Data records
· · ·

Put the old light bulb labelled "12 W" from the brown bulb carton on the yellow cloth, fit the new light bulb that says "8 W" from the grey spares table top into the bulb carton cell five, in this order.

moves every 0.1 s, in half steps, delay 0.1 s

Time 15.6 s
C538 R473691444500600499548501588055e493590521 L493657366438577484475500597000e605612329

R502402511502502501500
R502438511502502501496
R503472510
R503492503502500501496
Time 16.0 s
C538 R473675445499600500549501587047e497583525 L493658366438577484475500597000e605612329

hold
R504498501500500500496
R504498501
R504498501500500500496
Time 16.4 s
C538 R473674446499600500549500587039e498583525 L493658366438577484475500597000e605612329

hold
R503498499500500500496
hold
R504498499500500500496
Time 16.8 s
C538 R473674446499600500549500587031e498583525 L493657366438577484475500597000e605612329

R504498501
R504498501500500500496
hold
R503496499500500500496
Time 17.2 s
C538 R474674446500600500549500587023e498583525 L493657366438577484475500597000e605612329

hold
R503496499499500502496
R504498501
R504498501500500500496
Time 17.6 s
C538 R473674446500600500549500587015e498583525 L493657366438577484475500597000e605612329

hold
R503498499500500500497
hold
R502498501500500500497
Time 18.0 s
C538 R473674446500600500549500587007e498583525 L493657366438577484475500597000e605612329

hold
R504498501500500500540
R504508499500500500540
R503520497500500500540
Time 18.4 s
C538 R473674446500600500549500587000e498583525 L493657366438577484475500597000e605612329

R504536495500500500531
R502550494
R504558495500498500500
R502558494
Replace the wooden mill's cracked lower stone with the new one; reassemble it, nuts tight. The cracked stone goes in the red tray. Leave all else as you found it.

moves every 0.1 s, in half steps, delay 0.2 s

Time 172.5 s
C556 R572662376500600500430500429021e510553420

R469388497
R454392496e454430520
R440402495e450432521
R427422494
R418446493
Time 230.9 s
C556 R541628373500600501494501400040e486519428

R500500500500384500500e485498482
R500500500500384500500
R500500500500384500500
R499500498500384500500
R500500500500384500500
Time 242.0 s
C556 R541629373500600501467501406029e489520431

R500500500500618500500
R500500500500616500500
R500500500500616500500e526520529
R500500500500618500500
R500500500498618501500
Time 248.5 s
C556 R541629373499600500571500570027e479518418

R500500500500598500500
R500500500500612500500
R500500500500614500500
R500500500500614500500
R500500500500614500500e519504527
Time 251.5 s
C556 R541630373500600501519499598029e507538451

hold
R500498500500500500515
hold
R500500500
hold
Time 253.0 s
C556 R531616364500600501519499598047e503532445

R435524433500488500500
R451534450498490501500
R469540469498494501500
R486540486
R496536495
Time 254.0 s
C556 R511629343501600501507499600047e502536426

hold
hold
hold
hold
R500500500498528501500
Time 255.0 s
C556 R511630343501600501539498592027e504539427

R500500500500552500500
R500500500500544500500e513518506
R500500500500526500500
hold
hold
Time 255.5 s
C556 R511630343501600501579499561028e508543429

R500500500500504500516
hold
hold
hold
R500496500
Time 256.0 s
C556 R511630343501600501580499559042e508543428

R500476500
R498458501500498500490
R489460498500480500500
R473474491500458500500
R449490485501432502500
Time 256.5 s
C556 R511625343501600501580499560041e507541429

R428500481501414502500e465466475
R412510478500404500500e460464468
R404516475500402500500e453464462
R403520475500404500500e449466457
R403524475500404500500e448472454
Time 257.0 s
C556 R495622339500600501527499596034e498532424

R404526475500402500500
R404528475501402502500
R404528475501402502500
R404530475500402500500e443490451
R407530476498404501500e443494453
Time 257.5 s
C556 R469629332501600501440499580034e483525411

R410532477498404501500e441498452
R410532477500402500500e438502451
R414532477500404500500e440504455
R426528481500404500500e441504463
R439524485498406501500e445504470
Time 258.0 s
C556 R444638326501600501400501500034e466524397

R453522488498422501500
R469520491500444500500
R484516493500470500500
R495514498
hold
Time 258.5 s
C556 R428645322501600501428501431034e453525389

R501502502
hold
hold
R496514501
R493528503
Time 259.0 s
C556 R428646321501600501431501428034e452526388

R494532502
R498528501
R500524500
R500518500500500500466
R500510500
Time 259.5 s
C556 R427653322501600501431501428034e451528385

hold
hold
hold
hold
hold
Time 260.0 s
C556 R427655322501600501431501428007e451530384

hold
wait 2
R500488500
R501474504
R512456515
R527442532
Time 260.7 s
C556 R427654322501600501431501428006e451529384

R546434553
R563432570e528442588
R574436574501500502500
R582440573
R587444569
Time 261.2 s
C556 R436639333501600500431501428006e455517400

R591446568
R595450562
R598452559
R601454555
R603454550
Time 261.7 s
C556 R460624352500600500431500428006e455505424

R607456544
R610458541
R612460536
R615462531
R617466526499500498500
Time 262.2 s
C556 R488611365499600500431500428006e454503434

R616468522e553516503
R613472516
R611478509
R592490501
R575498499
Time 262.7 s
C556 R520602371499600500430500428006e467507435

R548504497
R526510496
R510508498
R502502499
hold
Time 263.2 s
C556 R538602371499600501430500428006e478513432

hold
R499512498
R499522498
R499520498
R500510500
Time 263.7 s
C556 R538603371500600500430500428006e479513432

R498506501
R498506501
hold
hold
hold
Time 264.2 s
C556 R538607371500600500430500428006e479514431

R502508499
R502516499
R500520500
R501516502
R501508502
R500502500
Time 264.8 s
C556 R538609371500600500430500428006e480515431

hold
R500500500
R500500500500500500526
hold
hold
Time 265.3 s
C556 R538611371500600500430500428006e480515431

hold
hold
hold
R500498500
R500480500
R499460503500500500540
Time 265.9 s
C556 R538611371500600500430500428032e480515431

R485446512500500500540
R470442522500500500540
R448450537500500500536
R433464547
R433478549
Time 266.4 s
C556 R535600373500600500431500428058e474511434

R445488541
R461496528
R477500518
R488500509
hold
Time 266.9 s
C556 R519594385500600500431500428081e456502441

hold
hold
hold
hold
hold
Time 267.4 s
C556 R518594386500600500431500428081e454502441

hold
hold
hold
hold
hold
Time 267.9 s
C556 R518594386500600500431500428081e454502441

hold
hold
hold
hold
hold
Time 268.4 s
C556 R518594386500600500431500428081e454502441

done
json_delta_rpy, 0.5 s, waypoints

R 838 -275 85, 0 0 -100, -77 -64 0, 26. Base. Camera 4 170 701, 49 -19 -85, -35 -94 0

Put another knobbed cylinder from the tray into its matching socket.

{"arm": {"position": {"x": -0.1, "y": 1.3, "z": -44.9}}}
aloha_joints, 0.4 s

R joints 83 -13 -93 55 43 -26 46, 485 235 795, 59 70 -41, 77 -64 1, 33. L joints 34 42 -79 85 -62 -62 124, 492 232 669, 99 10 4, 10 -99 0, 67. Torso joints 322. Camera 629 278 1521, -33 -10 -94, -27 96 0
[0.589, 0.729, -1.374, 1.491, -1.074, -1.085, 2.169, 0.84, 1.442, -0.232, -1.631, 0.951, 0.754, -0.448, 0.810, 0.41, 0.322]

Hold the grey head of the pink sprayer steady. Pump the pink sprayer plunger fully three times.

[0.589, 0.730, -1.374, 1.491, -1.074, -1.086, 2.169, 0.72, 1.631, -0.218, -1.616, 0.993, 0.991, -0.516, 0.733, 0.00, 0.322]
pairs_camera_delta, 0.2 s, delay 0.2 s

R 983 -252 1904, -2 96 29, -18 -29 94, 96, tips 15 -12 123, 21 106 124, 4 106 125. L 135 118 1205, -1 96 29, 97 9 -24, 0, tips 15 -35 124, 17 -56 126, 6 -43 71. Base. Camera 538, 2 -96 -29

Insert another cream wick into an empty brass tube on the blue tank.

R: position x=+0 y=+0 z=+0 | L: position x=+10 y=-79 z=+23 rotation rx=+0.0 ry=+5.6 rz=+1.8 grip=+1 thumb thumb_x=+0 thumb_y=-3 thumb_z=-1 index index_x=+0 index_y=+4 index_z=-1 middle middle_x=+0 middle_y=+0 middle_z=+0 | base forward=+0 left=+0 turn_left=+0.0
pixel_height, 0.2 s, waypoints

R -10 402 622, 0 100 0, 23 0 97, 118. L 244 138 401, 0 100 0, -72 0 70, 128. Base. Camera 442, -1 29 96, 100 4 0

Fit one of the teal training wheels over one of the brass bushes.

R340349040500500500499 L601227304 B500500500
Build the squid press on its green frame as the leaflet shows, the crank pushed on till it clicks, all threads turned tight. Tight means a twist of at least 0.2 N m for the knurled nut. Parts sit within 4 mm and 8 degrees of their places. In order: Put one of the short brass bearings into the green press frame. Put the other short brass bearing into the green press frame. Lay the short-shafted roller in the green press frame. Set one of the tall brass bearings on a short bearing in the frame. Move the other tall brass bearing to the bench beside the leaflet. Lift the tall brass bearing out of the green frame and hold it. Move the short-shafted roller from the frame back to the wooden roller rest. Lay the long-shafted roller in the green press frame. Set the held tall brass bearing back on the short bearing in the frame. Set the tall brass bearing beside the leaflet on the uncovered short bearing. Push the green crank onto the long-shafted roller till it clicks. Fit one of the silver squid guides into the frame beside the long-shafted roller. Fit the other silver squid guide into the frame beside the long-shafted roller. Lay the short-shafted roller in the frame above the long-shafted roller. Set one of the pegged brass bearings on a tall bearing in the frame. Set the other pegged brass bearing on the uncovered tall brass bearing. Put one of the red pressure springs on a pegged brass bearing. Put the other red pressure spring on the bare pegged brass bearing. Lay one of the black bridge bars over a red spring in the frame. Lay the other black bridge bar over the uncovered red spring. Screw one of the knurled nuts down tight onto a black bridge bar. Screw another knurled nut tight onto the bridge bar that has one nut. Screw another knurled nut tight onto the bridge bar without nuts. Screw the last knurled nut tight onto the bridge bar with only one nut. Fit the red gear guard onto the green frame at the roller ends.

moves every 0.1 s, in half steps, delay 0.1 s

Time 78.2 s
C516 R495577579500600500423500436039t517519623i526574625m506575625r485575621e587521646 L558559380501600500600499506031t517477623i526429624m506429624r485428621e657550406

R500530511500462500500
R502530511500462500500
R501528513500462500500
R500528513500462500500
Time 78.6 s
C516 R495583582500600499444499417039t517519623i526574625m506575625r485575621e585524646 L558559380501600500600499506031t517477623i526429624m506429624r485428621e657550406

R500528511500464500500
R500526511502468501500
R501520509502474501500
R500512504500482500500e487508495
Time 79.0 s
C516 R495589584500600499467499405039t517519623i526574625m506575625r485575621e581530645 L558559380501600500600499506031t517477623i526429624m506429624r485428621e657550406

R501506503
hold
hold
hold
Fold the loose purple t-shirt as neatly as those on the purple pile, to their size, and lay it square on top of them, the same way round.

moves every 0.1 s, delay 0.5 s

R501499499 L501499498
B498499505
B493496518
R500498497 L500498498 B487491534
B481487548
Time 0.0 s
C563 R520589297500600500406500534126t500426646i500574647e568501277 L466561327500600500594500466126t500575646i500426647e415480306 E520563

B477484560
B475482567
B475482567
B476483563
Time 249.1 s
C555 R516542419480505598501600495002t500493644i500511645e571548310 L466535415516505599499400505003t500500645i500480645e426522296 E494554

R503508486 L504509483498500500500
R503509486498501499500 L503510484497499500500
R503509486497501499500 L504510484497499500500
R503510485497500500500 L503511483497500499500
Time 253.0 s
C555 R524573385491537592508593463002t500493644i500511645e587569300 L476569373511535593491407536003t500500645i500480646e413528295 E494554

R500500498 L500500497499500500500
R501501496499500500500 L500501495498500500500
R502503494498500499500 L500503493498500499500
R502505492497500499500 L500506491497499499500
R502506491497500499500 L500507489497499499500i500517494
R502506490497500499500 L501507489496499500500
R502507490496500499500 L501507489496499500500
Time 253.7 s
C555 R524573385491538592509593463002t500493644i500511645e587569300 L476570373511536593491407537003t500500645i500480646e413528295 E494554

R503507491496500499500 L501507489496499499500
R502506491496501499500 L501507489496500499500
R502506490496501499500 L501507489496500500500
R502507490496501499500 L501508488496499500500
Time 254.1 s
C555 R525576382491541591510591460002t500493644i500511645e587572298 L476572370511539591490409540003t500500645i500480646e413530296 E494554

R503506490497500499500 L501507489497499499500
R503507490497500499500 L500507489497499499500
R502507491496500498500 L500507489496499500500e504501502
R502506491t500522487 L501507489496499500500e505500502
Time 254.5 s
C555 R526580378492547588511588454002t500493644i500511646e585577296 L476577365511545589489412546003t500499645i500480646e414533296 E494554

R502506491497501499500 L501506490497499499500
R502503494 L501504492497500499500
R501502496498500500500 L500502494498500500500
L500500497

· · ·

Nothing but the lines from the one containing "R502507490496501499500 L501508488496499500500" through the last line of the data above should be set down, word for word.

R502507490496501499500 L501508488496499500500
Time 254.1 s
C555 R525576382491541591510591460002t500493644i500511645e587572298 L476572370511539591490409540003t500500645i500480646e413530296 E494554

R503506490497500499500 L501507489497499499500
R503507490497500499500 L500507489497499499500
R502507491496500498500 L500507489496499500500e504501502
R502506491t500522487 L501507489496499500500e505500502
Time 254.5 s
C555 R526580378492547588511588454002t500493644i500511646e585577296 L476577365511545589489412546003t500499645i500480646e414533296 E494554

R502506491497501499500 L501506490497499499500
R502503494 L501504492497500499500
R501502496498500500500 L500502494498500500500
L500500497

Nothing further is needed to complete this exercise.